Distintas descripciones se acogen a una sensibilidad bajomedieval proclamada


en las “Meditaciones”, escrito atribuido a una monja clarisa del siglo XIII, al
cubrir de color la vida de Cristo al estilo y referencia de los frescos monásticos.
La piedad franciscana divulgó con ternura y humanidad poética algunos episodios
materno-filiales, resueltos con intensidad intimista como recoge la plástica
artística con la relacional afectividad mantenida entre la Virgen-´Madre y el
Niño. Según Mâle, el texto influyó en el teatro y en la iconografía artística,
por lo que, teatro, liturgia y paraliturgia se aunaron en la difusión temático-
cíclica entre la Navidad y la Pascua con el episodio de la “Visitatio sepulchri”. El
teatro religioso se transformó al abundar en los asuntos de la Pasión de Cristo, a
inicios del siglo XV. Reflejo de lo expuesto serían las “Revelaciones”, con
tendencia al patetismo escenográfico alimentado con los testimonios y el
recuerdo de los peregrinos a Tierra Santa (palmeros), junto al rezo del Vía
crucis hasta el Calvario para venerar las reliquias fragmentadas de la Vera
Cruz, o las gotas de la sangre de Cristo.

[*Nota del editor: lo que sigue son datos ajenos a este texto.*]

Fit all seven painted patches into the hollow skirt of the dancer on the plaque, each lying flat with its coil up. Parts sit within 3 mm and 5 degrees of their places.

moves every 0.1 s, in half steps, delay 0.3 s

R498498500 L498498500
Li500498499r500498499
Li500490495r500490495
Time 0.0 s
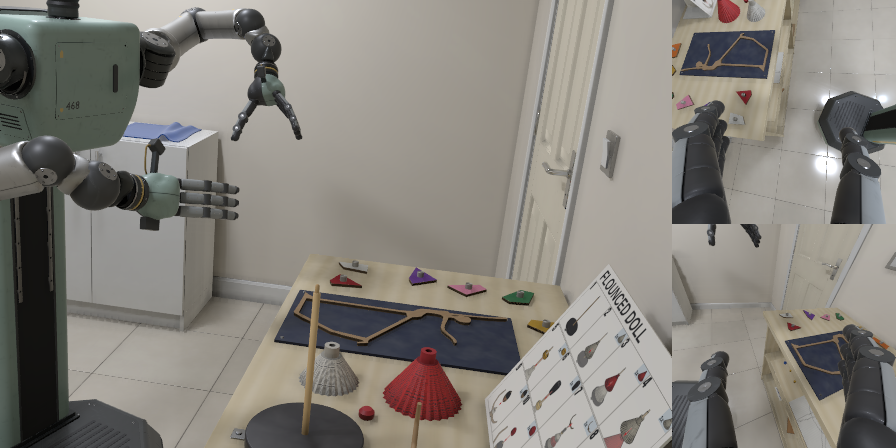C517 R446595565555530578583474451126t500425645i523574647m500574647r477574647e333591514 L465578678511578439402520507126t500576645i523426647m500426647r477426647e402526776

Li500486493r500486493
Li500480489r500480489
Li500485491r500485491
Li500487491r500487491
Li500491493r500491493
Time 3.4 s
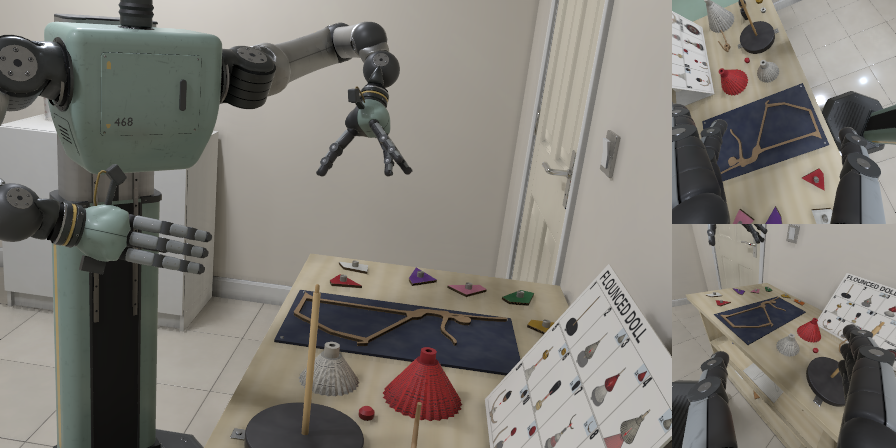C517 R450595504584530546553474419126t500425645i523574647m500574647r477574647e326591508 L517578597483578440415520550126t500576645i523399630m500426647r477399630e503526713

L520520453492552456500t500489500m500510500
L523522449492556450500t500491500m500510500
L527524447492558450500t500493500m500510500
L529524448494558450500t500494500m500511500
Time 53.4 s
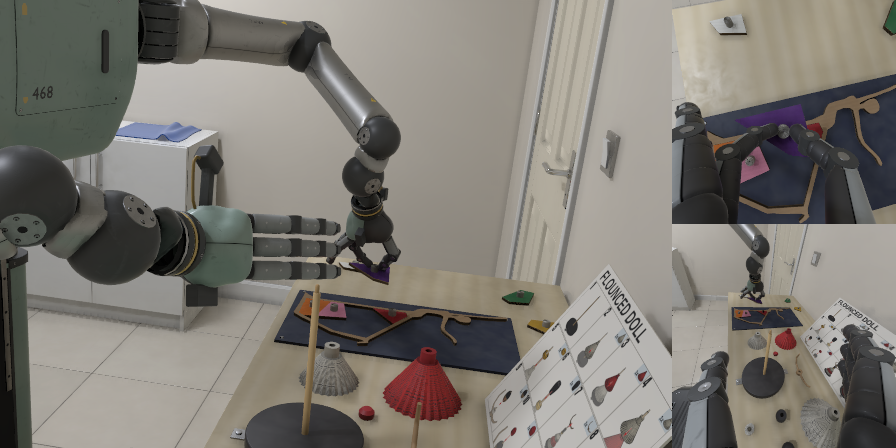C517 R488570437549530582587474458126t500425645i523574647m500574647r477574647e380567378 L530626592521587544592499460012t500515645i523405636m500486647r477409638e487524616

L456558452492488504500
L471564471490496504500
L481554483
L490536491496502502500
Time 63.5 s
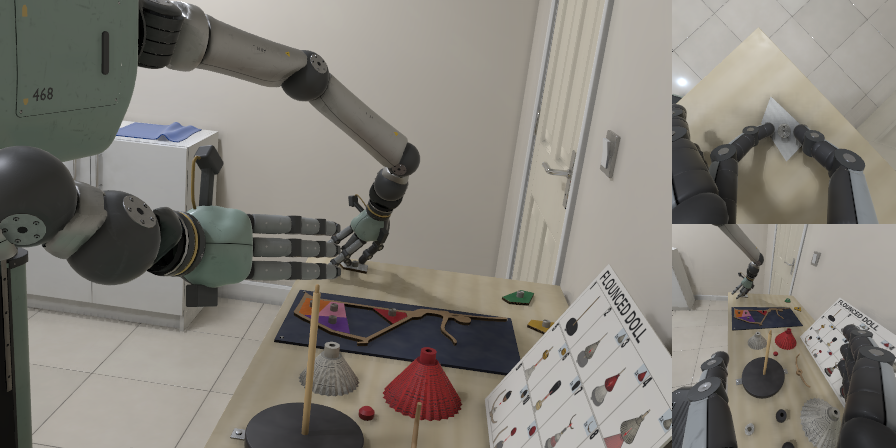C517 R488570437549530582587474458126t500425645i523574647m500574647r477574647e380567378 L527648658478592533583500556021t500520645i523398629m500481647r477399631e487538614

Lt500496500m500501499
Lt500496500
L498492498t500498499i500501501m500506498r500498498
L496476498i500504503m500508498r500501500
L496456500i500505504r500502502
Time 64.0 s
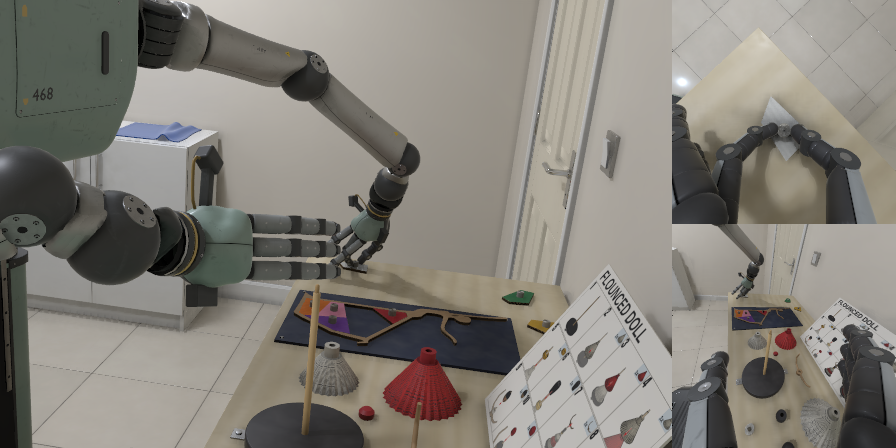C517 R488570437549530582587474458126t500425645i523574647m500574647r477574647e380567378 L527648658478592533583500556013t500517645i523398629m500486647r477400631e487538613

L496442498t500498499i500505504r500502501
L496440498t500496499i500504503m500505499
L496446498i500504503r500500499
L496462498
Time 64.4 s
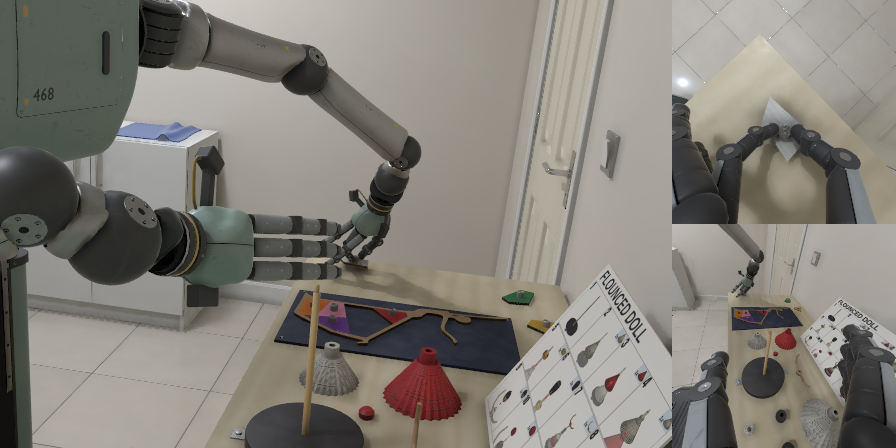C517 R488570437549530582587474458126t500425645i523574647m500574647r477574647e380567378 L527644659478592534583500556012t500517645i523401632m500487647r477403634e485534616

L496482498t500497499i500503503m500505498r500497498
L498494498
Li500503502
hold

Álvaro de Córdoba erigió en 1405,
cinco oratorios dedicados a cada uno de los episodios de la Pasión, mientras
María ensalzaba con su presencia algunos de los pasajes al figurar ante la
Cruz, en el Descendimiento y el Santo Sepulcro, además de sostener a Cristo
en sus rodillas transida de dolor. Más tarde, emergió y se difundió con los
servitas el culto a los dolores marianos, explicitado por el “Speculum humanae
salvationis”.

Exitoso prototipo tipológico fue el asignado a san Gregorio encarnado


por el Cristo de Piedad al ser representado de medio cuerpo y desnudo sobre
la tumba con las manos cruzadas y la cabeza inclinada provista de las arma
Christi, o atributos de la Pasión. Entre ellos figura la mano con el guantelete
que abofeteó a Cristo, la santa faz, la trompeta y el cuerpo del pregón público, la
jarra usada por Cristo en el Lavatorio, el farol de aceite utilizado en la noche
del prendimiento, el cáliz de la cena, la bolsa con las treinta monedas de Judas y,
en ocasiones, la calavera de Adán, la cuerda del prendimiento culminados
por el sol y la luna, privilegiados testigos del drama sacro. Resultó prolífica
la imaginería del resucitado agudizada por el patetismo baroco hasta ser
coronado de espinas con los cabellos y la barba manchados de sangre, en
singulares representaciones como el Cristo sedente que espera paciente la
muerte sobre la roca del Calvario. En paralelo cronológico, a partir del siglo XIV,
se generalizó el culto a las llagas de Cristo y al líquido sanador traducido en
la sangre. Entre sus promotores figura san Bernardo, junto a “Vitis mystica”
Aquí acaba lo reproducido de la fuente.